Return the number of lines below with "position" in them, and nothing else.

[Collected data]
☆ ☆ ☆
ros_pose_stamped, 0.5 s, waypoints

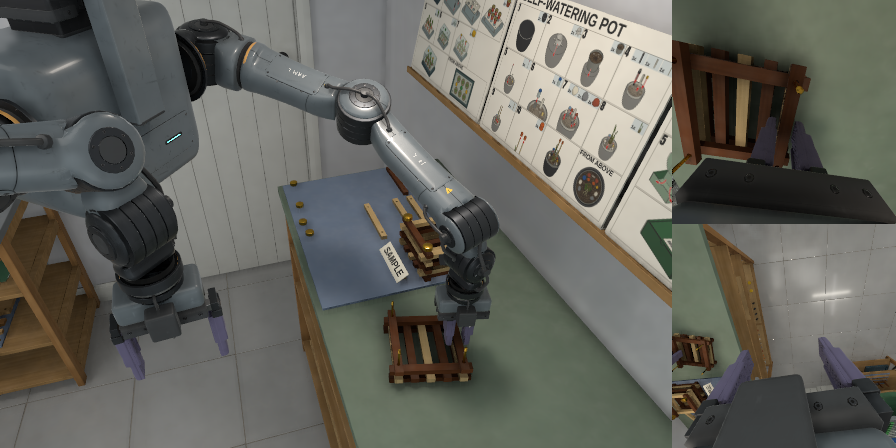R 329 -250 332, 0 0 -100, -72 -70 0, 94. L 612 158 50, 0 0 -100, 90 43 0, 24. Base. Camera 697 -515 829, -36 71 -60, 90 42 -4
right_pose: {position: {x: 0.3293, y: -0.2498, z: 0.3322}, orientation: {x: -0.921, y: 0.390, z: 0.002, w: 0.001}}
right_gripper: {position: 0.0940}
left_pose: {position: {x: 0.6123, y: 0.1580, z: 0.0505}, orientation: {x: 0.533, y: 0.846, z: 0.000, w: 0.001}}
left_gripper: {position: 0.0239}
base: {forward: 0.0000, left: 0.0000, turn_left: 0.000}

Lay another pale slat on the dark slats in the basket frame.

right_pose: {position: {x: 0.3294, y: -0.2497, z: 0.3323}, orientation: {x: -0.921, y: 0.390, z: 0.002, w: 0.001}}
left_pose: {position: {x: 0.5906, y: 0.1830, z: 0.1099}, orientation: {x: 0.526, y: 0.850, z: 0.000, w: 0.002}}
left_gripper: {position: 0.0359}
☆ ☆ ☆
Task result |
7